Селена резко села на кровати:
– Этого ничего не случилось бы, если бы отец делал свою работу! Моего Мигелито больше нет, а его убийца разгуливает на свободе! Я не верю, что отец не знает кто это. Уверяет, что это не его люди. Но они все там заодно!
– Всё намного сложнее, Селена, – строго сказала Соледад. – Ты должна понимать, отец вынужден быть осторожен с этими опасными людьми. Ты не должна обвинять его.
– Все вы что-то скрываете, – Селена отодвинулась от сестры на самый край кровати. – Держите меня за дурочку. А ты просто выгораживаешь отца своего Хоакина! Это Фернандо Гарсия убил моего Мигеля, я знаю! Иначе зачем ему немедленно отсылать Хоакина прочь? Чтобы тот не спрашивал про убийство друга? Может быть, Хоакин что-то сказал тебе? Вы же с ним так близки… Скажи мне! – Селена схватила сестру за руку. – Ты должна мне сказать, умоляю!
– Замолчи, Селена! – Соледад резко вскочила, сбрасывая руку сестры. – Ты обещала никому не рассказывать про меня и Хоакина.
– Ты – эгоистка.

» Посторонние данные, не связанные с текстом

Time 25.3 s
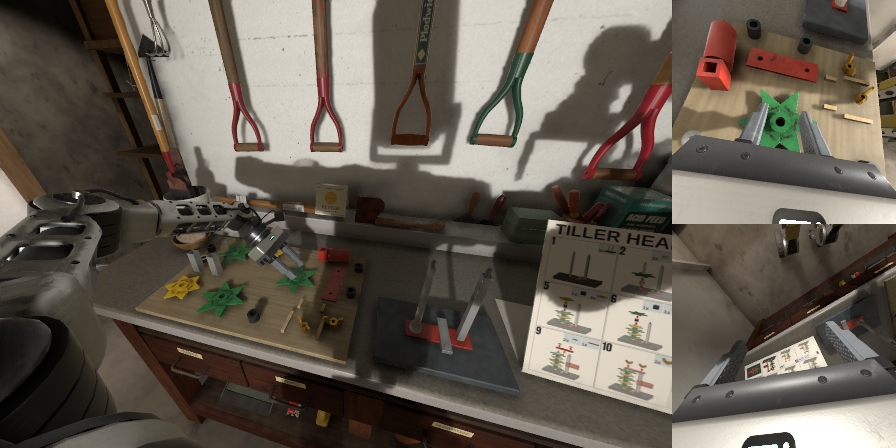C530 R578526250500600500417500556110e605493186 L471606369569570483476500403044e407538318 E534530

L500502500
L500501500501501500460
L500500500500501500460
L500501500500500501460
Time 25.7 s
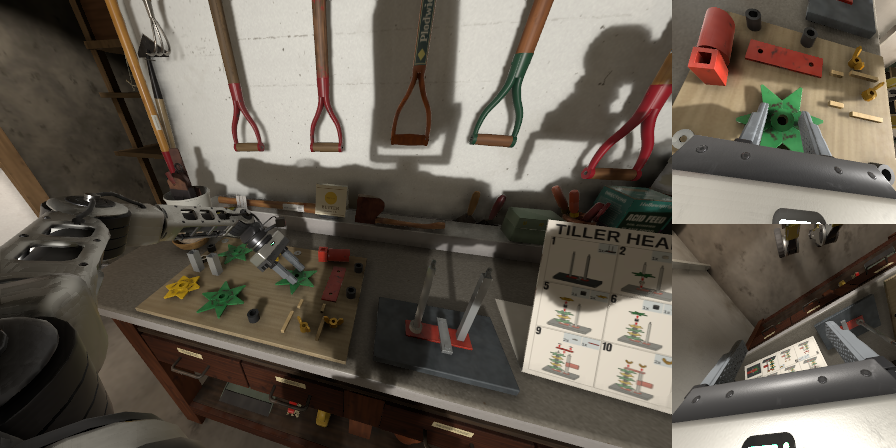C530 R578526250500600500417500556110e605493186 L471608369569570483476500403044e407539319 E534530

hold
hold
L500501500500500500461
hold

Только о себе и думаешь! Уходи немедленно! – Селена запустила в сестру подушкой.
Та не успела увернуться, подушка сбила высокий гребень, прическа была испорчена, но по сравнению с тем адом, который царил в душе Селены, все это не имело значения. Соледад очень жалела сестру, однако ничем не могла помочь.

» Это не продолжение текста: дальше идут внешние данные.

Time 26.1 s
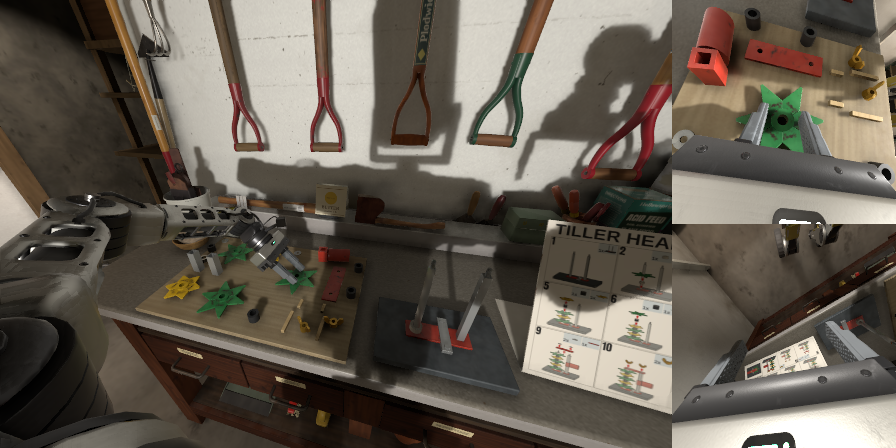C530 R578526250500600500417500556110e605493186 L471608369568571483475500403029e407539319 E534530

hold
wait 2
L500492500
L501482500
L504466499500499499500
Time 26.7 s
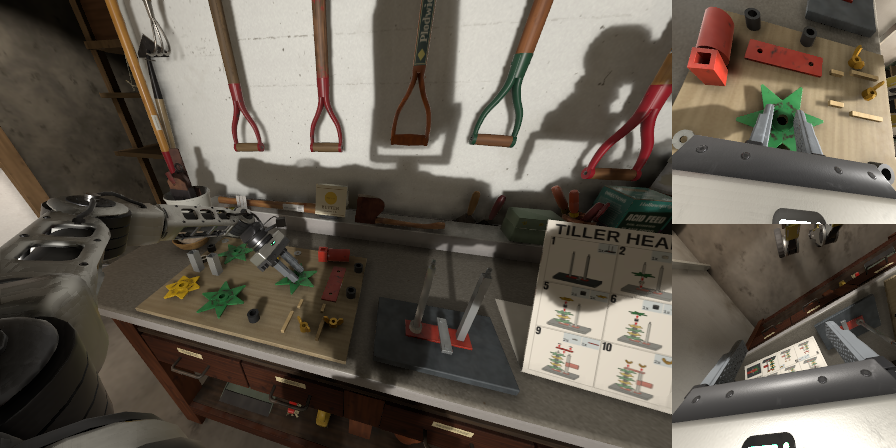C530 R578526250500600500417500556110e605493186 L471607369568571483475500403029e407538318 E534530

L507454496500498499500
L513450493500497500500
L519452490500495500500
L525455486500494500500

– Тебе пора повзрослеть, – тихо сказала Соледад.
Селена свернулась на кровати клубочком, обнимая помятые листки бумаги и шептала:
– Мигель… Мигель…
Пришлось зайти в ванную, чтобы поправить прическу. Здесь ее накрыл внезапный приступ тошноты и длинные худые пальцы девушки впились в раковину. Победив рвотный позыв, Соледад умыла лицо холодной водой, ослабила завязки лифа, слишком стягивающие грудь и направилась вниз. Из зала уже доносились голоса.
В ее душе тоже бушевали бури и разверзалась пропасть, но ей, в отличие от Селены, даже не с кем было поделиться. Доверить свою тайну Соледад не могла никому. Подойдя к дверям гостиной, Соледад заставила себя улыбнуться и вошла с тем видом скромной синьориты из хорошей семьи, которого от нее ожидали.